Russell L. Scott, Travis E. Huxman, Greg A. Barron-Gafford, G. Darrel Jenerette, Jessica M. Young, Erik P. Hamerlynck

Research output: Contribution to journalArticle

37 Scopus citations

Abstract

The combined effects of vegetation and climate change on biosphere-atmosphere water vapor (H2O) and carbon dioxide (CO2) exchanges are expected to vary depending, in part, on how biotic activity is controlled by and alters water availability. This is particularly important when a change in ecosystem composition alters the fractional covers of bare soil, grass, and woody plants so as to influence the accessibility of shallower vs. deeper soil water pools. To study this, we compared 5 years of eddy covariance measurements of H2O and CO2 fluxes over a riparian grassland, shrubland, and woodland. In comparison with the surrounding upland region, groundwater access at the riparian sites increased net carbon uptake (NEP) and evapotranspiration (ET), which were sustained over more of the year. Among the sites, the grassland used less of the stable groundwater resource, and increasing woody plant density decoupled NEP and ET from incident precipitation (P), resulting in greater exchange rates that were less variable year to year.
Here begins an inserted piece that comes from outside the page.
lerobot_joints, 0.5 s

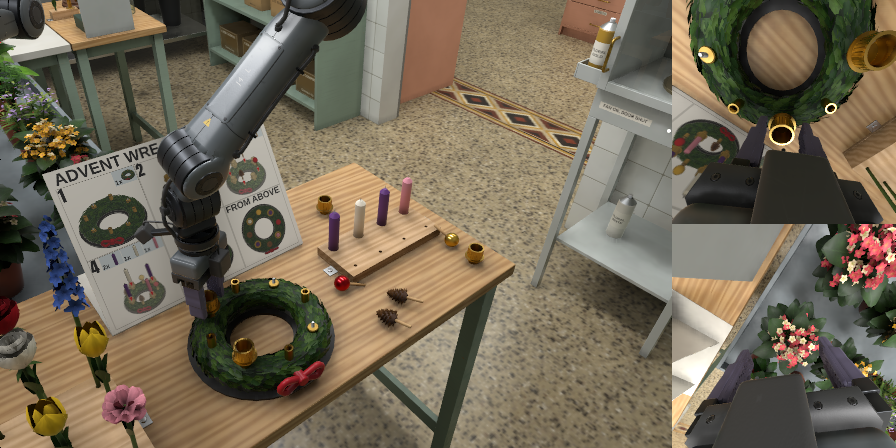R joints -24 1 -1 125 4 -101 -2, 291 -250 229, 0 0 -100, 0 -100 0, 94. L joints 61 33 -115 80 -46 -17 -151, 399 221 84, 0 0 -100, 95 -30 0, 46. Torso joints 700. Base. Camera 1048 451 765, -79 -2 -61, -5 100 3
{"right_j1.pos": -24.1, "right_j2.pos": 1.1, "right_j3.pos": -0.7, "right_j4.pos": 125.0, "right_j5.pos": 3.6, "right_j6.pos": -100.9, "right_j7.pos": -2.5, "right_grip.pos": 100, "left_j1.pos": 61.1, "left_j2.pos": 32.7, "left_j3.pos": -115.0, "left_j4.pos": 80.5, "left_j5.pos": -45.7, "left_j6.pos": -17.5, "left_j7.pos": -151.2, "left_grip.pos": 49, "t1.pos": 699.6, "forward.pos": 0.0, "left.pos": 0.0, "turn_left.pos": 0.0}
Despite similar gross patterns, how groundwater accessibility affected NEP was more complex than ET. The grassland had higher respiration (Reco) costs. Thus, while it had similar ET and gross carbon uptake (GEP) to the shrubland, grassland NEP was substantially less. Also, grassland carbon fluxes were more variable due to occasional flooding at the site, which both stimulated and inhibited NEP depending upon phenology. Woodland NEP was large, but surprisingly similar to the less mature, sparse shrubland, even while having much greater GEP. Woodland Reco was greater than the shrubland and responded strongly and positively to P, which resulted in a surprising negative NEP response to P. This is likely due to the large accumulation of carbon aboveground and in the surface soil. These long-term observations support the strong role that water accessibility can play when determining the consequences of ecosystem vegetation change.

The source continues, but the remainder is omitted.